Один только Горький, по-своему, наивно и девственно верит.
Максим Горький влюблен в народную массу, как Дон-Кихот в Альдонсу: для него она прекрасная Дульцинея. Правда, мысли Горького о его возлюбленной не всегда стройны, и он мог бы сказать про себя словами своего героя: «Все странно спуталось: у моей мысли чужой конец, у чужой – мое начало. И досадно мне, и смешно – весь я точно измят внутри». Ио «идеи» – не единственная ценность. И вот этот безыдейный, безмысленный Горький интереснее и значительнее, чем тот Горький, который пытается критиковать и резонерствовать.

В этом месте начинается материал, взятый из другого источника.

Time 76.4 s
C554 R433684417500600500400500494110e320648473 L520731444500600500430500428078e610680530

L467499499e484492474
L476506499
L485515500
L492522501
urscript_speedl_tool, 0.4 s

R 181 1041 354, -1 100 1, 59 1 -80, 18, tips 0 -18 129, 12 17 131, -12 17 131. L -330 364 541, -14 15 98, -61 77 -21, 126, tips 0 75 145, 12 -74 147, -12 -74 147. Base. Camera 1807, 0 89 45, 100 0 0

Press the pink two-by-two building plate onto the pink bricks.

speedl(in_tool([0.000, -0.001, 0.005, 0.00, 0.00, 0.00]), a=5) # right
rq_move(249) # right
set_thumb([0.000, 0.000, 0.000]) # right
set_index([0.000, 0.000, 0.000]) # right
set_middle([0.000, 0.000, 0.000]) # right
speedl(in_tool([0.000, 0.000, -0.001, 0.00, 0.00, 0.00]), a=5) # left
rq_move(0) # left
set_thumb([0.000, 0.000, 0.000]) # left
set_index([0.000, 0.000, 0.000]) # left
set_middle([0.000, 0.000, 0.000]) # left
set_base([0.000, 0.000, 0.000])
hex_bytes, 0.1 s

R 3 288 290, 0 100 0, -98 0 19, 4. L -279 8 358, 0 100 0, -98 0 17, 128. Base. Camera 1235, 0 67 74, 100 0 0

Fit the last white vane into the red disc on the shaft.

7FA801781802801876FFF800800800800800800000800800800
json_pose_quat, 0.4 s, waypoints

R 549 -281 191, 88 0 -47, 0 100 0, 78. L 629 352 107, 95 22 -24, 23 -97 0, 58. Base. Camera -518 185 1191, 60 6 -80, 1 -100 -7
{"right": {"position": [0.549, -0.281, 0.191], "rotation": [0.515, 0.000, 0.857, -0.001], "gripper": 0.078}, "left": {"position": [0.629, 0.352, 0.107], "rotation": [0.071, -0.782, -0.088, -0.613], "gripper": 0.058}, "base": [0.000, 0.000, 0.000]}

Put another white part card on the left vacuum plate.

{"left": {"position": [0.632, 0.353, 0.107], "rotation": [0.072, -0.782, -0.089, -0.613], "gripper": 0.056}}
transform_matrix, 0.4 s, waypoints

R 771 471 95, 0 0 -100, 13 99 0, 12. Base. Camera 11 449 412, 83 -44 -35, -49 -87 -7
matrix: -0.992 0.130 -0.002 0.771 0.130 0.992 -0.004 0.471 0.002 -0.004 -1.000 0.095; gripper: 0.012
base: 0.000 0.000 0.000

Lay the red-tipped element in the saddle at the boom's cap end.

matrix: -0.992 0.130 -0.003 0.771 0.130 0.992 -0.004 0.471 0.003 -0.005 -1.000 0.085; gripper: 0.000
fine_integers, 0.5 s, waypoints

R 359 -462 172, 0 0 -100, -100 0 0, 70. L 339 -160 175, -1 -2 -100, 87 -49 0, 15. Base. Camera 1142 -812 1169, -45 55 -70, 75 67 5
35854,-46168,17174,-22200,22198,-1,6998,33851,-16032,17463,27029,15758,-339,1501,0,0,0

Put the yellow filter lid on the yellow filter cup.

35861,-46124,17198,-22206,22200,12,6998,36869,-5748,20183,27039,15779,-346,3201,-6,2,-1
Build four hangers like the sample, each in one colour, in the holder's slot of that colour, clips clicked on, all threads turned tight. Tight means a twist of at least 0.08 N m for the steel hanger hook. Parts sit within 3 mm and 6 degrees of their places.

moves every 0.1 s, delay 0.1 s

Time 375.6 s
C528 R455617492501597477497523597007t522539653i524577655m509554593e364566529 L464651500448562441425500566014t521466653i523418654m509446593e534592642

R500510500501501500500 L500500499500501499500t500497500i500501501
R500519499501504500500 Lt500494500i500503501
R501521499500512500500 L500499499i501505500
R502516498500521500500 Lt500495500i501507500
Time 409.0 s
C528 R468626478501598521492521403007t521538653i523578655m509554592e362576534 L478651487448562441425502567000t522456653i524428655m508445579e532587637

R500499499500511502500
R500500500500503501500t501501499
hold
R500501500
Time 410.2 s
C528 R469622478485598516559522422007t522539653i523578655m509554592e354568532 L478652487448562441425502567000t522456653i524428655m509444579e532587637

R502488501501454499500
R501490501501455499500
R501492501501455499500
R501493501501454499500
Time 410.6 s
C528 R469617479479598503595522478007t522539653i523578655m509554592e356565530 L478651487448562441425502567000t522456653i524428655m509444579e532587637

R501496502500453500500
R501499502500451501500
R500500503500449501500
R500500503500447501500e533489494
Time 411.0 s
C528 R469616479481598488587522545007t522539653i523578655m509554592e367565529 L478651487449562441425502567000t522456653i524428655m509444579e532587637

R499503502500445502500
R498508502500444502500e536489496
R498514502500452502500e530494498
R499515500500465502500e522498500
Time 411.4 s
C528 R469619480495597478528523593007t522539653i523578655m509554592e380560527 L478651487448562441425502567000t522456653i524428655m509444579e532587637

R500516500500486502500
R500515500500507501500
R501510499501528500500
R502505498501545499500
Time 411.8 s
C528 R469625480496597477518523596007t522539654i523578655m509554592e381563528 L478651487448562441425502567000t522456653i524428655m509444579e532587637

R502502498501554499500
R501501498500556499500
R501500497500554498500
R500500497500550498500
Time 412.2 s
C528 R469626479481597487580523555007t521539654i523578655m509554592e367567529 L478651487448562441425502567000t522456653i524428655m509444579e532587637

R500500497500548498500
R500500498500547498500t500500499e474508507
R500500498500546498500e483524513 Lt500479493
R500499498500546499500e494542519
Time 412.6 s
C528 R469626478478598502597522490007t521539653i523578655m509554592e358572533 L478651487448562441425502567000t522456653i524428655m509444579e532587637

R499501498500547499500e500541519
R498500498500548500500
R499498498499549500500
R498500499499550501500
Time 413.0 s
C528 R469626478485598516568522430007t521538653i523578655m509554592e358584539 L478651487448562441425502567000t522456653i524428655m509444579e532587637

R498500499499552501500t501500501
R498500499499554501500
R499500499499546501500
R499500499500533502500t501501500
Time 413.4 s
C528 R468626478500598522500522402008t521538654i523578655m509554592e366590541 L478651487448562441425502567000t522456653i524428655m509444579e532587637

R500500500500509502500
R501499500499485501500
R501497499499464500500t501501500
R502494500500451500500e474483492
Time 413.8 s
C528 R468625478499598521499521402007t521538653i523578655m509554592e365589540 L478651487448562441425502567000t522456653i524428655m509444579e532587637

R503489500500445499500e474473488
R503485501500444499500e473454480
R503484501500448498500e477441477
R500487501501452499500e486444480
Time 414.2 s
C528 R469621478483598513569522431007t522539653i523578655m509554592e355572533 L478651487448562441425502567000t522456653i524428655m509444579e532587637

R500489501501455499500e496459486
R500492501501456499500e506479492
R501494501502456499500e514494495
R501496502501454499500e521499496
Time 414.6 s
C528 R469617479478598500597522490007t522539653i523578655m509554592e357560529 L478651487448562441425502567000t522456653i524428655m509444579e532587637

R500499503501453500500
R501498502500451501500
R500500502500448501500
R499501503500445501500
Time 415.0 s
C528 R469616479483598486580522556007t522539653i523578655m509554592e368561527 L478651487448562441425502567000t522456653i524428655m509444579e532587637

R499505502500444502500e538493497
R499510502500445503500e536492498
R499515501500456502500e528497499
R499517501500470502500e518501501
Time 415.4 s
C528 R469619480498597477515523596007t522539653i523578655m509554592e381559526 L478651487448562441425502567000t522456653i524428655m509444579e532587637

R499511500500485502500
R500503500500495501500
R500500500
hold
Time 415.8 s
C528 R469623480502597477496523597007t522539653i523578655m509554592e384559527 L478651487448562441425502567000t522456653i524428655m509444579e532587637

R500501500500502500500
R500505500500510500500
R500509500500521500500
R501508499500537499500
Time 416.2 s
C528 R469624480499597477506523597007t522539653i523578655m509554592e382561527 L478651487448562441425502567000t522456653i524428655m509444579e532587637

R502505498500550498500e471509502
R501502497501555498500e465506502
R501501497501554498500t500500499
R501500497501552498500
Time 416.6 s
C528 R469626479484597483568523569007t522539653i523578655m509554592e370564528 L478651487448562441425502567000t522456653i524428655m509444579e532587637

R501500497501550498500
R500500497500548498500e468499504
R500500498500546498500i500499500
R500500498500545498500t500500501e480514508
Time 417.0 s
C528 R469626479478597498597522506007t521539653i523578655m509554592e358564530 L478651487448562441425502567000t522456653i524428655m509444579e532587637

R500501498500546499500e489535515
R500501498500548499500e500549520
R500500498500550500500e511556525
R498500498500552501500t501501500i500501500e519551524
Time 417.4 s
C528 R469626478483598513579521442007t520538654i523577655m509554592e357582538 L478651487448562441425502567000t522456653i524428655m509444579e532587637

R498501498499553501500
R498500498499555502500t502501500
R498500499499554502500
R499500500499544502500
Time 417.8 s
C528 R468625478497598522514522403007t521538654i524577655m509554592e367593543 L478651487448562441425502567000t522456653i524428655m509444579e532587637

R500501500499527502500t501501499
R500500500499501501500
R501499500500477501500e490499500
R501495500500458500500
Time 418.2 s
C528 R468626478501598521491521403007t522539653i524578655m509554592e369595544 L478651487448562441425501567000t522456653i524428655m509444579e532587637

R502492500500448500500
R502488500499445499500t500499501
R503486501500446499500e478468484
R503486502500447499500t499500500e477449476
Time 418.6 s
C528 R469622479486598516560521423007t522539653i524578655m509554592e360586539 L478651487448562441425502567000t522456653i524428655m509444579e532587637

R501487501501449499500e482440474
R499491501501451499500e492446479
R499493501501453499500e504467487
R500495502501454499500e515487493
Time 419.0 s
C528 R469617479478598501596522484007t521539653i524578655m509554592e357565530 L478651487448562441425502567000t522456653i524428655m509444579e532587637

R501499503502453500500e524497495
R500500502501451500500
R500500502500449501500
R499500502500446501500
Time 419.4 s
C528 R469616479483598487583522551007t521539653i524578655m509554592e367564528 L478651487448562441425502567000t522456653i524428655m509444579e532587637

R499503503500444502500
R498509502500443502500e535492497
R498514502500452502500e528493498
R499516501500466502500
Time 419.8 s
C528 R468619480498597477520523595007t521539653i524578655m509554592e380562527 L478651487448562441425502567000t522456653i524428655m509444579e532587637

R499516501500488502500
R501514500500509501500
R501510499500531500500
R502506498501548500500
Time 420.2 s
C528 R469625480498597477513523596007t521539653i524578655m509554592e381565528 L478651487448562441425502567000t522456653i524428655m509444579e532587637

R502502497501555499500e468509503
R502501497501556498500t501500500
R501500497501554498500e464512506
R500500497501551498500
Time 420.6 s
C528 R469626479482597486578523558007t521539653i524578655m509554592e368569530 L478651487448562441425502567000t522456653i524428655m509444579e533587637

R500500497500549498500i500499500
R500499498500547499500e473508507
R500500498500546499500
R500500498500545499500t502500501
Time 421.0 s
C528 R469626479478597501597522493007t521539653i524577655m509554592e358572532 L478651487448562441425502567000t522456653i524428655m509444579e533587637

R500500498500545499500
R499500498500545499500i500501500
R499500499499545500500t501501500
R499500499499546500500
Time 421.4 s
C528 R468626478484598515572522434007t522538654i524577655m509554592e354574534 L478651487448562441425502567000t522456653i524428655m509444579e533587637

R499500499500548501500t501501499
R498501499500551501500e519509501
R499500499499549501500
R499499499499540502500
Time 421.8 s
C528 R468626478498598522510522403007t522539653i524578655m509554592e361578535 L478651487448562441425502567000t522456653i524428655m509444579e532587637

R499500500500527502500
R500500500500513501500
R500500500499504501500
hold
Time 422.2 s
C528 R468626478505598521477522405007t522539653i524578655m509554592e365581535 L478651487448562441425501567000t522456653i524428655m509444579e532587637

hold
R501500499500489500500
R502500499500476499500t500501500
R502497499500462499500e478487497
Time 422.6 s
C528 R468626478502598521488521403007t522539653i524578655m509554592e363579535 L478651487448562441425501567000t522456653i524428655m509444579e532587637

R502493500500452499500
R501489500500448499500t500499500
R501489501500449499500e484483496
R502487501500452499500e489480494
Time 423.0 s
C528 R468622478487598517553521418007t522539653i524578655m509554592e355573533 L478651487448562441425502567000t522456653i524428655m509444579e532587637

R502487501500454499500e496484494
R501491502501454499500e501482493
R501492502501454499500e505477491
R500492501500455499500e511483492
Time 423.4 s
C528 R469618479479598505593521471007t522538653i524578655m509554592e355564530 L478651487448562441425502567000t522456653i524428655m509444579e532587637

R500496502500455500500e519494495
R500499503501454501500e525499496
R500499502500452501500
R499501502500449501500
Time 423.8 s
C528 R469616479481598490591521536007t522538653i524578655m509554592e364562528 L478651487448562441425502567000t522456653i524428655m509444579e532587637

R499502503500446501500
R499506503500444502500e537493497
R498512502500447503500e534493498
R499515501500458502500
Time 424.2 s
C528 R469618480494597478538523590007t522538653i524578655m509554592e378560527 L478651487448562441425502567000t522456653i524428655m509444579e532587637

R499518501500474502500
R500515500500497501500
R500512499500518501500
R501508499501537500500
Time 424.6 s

Горького пьянит его вера, как вино. Давно уже он потерял критерий действительности и не знает масштаба жизни. Горький – воплощенный укор двадцатому веку, умеющему считать и мерить. Горький сбился со счета, и давно уже для него дважды два не четыре, а пять.
Благо тем, кому вера уже не нужна, у кого есть, сокровенное знание и сокровенный опыт, но страшно за массу, у которой нет еще этого знания и опыта и нет горьковской веры в человечество.
Быть может, Горький-изгнанник, Горький-мечтатель – последний верующий. Быть может, не случайно пришлось Горькому уединиться на своем острове.